Dual-String Smart-HorizontalWell Completion
Smart-horizontal-well completion can be further enhanced on the basis of targeted different drainage areas being penetrated. The alternative could be drilling two wells instead of one well or multilateral wells. The advantage of this dual-string completion is to access two drainage points simultaneously rather than one for a single-string horizontal wellbore. A modified dual-string completion was implemented to drain the reserves from the two sides separately. Coupled wellbore and dynamic- model simulation first showed that the dual string without ICD completion could produce more if unconstrained. How ever, high-influx regions should be choked selectively to minimize risk of erosion and ensure life-cycle production.
The model study also showed that optimized ICD completion, providing the necessary selective choking, could reduce this risk significantly. Feasibility of adding active inflow-control valves was also studied for selectively choking excessive water and gas inflow during life-cycle production. Nevertheless, this approach was not adopted because it would lower the smart-horizontal-well value. Two horizontal wells in this field were completed by this dual-string ICD wellbore design. Both long and short strings were producing at similar oil rates and having similar trends. No significant water production has been observed to date. GOR increased slightly above the solution-gas ratio, particularly from the long string.
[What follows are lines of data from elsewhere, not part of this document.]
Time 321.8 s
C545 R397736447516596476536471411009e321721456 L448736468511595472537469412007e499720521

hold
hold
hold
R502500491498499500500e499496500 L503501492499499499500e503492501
Auto-Lift Smart-Horizontal-Well Completion
Producing from oil-rim reservoirs may still require designing and implementing a viable artificial-lift method. In a field having multiple stacked reservoirs, one option could be the use of gas production from the upper (predominantly gas) layers for lifting the oil produced from the lower reservoir sands. Control of gas production from the section of the completion contacting upper gas-bearing sands can be optimized by actively adjusting the choke of the installed inflow-control valves.
Following the authors’ benchmark, smart-horizontal-well completion was implemented with ICDs to balance the flow by equalizing the pressure drawdown and delaying the water and gas breakthrough. This unique multizone, multiphase commingled production greatly enhanced the value of the horizontal wells and the field development project.